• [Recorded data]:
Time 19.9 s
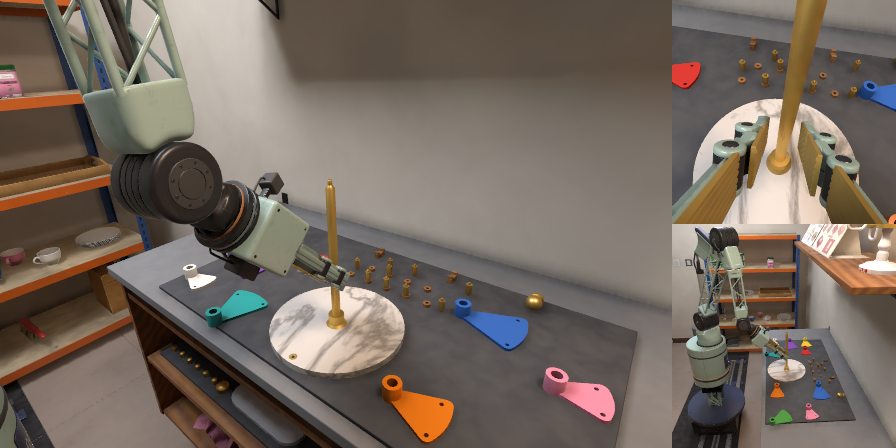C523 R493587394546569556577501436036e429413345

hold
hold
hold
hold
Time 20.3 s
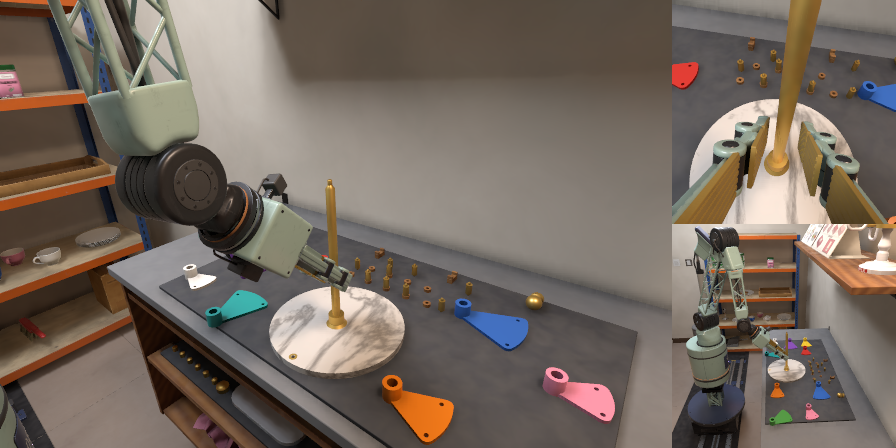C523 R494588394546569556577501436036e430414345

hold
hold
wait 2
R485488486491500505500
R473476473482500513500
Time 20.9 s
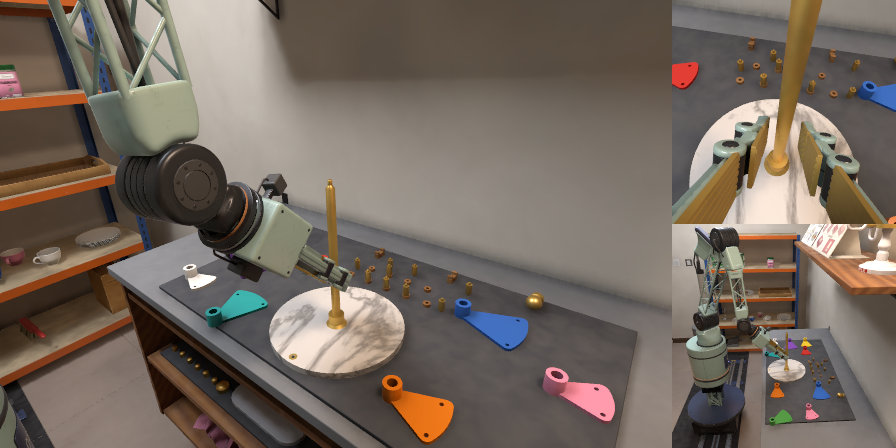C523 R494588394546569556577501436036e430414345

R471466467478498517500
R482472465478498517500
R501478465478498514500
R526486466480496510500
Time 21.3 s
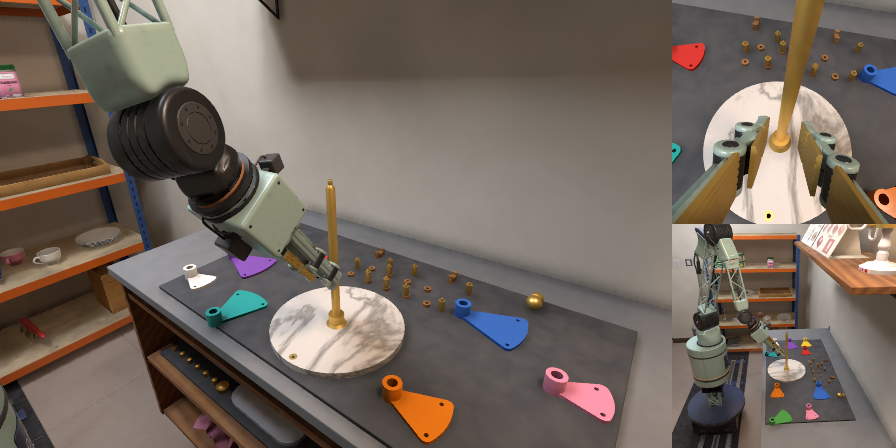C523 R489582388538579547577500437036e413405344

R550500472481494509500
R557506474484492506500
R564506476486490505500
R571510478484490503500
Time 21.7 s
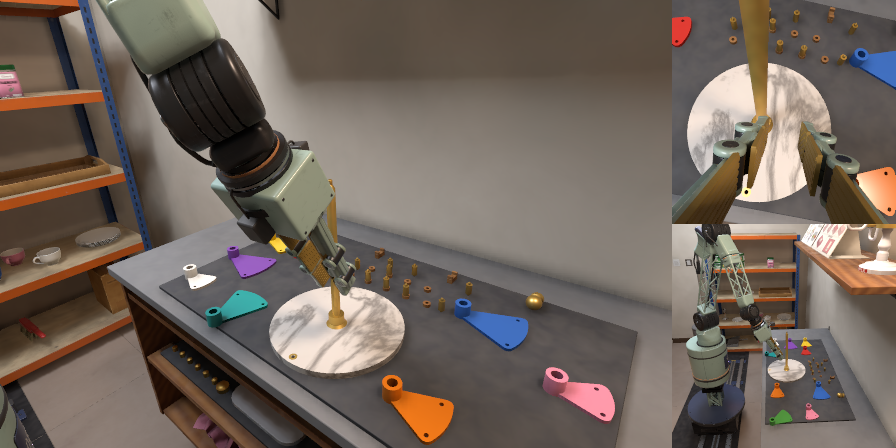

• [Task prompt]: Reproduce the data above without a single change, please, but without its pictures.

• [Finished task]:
Time 19.9 s
C523 R493587394546569556577501436036e429413345

hold
hold
hold
hold
Time 20.3 s
C523 R494588394546569556577501436036e430414345

hold
hold
wait 2
R485488486491500505500
R473476473482500513500
Time 20.9 s
C523 R494588394546569556577501436036e430414345

R471466467478498517500
R482472465478498517500
R501478465478498514500
R526486466480496510500
Time 21.3 s
C523 R489582388538579547577500437036e413405344

R550500472481494509500
R557506474484492506500
R564506476486490505500
R571510478484490503500
Time 21.7 s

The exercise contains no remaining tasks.